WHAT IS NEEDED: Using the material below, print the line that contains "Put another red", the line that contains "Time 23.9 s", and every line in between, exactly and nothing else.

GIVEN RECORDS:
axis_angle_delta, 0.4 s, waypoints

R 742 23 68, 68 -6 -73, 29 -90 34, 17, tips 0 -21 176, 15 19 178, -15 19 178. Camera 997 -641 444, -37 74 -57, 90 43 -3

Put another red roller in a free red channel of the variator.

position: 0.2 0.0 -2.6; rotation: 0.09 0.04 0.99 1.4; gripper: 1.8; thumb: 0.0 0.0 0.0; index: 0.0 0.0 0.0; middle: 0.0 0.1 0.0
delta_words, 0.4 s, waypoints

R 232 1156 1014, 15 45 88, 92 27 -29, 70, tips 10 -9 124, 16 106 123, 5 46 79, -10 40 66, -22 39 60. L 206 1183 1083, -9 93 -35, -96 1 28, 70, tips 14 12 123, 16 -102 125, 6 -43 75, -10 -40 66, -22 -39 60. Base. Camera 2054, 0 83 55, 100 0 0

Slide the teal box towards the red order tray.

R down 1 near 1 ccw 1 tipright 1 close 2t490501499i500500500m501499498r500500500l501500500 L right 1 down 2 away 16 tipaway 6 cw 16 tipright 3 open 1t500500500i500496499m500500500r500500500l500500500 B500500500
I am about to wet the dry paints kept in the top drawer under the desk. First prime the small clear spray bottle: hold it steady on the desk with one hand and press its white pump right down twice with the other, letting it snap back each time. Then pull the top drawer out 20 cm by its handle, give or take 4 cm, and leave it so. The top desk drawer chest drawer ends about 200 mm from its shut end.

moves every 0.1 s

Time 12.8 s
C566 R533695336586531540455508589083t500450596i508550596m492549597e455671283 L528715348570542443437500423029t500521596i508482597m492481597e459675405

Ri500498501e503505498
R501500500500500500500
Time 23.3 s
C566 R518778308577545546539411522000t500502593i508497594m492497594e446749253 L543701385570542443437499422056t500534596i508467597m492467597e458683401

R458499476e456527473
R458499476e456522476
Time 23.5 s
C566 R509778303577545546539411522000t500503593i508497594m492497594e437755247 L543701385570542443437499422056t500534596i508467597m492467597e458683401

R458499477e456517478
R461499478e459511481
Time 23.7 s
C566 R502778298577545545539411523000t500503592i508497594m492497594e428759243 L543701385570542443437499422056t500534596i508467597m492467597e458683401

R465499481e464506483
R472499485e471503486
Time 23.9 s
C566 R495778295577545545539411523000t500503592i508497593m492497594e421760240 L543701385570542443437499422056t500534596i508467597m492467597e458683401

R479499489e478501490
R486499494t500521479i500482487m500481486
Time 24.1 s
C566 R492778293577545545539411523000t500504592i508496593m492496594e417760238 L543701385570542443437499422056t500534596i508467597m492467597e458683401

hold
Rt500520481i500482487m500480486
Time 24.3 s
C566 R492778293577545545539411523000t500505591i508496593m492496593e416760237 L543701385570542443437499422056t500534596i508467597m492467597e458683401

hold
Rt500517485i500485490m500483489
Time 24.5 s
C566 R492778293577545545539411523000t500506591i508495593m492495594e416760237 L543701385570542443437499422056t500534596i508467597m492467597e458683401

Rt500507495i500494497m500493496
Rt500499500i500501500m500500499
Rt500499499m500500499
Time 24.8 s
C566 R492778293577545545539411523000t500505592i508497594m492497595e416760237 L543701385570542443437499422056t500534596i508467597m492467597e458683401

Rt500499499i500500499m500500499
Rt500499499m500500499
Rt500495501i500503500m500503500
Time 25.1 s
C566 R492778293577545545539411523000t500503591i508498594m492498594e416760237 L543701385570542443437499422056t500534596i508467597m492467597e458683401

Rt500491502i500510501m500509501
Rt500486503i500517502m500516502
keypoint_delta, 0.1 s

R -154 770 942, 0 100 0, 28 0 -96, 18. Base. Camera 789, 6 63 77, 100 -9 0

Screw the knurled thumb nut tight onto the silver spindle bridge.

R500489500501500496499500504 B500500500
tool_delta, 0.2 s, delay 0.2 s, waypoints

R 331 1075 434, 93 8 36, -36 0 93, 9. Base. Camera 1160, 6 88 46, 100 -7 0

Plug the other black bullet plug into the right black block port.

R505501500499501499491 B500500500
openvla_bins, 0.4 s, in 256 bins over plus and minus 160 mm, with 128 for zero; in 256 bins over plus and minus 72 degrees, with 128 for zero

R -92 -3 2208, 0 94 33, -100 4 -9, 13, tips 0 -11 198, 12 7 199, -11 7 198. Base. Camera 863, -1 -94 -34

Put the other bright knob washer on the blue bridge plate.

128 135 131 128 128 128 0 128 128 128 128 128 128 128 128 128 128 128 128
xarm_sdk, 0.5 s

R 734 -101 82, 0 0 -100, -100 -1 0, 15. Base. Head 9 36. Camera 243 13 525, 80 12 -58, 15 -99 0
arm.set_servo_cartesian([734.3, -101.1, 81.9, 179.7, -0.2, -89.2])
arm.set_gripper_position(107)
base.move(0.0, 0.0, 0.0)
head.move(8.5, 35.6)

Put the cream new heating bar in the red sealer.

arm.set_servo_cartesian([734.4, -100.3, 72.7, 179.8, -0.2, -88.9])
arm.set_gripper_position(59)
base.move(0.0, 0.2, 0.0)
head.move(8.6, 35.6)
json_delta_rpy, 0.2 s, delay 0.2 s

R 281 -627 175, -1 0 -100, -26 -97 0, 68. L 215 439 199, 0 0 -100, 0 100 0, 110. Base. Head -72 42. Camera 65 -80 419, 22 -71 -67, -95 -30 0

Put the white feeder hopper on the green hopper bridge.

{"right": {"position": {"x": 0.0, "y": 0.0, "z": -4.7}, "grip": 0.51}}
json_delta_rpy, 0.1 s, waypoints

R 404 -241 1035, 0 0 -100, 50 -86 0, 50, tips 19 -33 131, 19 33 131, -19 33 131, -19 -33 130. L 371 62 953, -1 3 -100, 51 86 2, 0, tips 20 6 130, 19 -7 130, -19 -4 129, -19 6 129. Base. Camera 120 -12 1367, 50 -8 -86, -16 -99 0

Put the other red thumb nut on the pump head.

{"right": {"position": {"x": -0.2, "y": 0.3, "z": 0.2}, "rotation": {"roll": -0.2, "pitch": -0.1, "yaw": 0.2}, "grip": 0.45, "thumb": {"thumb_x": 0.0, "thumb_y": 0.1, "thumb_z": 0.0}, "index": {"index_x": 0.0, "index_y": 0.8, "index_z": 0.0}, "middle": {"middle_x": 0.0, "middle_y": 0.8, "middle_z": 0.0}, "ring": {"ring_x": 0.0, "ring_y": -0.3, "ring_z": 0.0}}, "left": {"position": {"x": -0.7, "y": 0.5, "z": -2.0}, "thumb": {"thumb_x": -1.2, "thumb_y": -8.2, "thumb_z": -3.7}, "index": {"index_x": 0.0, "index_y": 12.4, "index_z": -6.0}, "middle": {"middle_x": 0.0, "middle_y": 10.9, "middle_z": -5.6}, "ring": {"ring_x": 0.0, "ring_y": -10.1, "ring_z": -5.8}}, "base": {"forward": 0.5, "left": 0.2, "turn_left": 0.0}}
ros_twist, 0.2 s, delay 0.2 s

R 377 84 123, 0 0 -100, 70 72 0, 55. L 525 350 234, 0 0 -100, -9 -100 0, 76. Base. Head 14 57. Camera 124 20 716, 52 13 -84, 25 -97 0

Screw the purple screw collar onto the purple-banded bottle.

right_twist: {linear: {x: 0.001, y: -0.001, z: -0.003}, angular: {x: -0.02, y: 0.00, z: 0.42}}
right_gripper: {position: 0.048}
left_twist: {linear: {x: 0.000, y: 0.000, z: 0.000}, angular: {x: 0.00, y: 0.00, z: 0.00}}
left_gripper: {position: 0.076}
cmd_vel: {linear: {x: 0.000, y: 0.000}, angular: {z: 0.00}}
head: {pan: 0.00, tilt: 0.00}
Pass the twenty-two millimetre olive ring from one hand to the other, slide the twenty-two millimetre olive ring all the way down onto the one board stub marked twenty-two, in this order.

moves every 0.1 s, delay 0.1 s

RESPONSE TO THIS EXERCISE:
Put another red roller in a free red channel of the variator.

position: 0.2 0.0 -2.6; rotation: 0.09 0.04 0.99 1.4; gripper: 1.8; thumb: 0.0 0.0 0.0; index: 0.0 0.0 0.0; middle: 0.0 0.1 0.0
delta_words, 0.4 s, waypoints

R 232 1156 1014, 15 45 88, 92 27 -29, 70, tips 10 -9 124, 16 106 123, 5 46 79, -10 40 66, -22 39 60. L 206 1183 1083, -9 93 -35, -96 1 28, 70, tips 14 12 123, 16 -102 125, 6 -43 75, -10 -40 66, -22 -39 60. Base. Camera 2054, 0 83 55, 100 0 0

Slide the teal box towards the red order tray.

R down 1 near 1 ccw 1 tipright 1 close 2t490501499i500500500m501499498r500500500l501500500 L right 1 down 2 away 16 tipaway 6 cw 16 tipright 3 open 1t500500500i500496499m500500500r500500500l500500500 B500500500
I am about to wet the dry paints kept in the top drawer under the desk. First prime the small clear spray bottle: hold it steady on the desk with one hand and press its white pump right down twice with the other, letting it snap back each time. Then pull the top drawer out 20 cm by its handle, give or take 4 cm, and leave it so. The top desk drawer chest drawer ends about 200 mm from its shut end.

moves every 0.1 s

Time 12.8 s
C566 R533695336586531540455508589083t500450596i508550596m492549597e455671283 L528715348570542443437500423029t500521596i508482597m492481597e459675405

Ri500498501e503505498
R501500500500500500500
Time 23.3 s
C566 R518778308577545546539411522000t500502593i508497594m492497594e446749253 L543701385570542443437499422056t500534596i508467597m492467597e458683401

R458499476e456527473
R458499476e456522476
Time 23.5 s
C566 R509778303577545546539411522000t500503593i508497594m492497594e437755247 L543701385570542443437499422056t500534596i508467597m492467597e458683401

R458499477e456517478
R461499478e459511481
Time 23.7 s
C566 R502778298577545545539411523000t500503592i508497594m492497594e428759243 L543701385570542443437499422056t500534596i508467597m492467597e458683401

R465499481e464506483
R472499485e471503486
Time 23.9 s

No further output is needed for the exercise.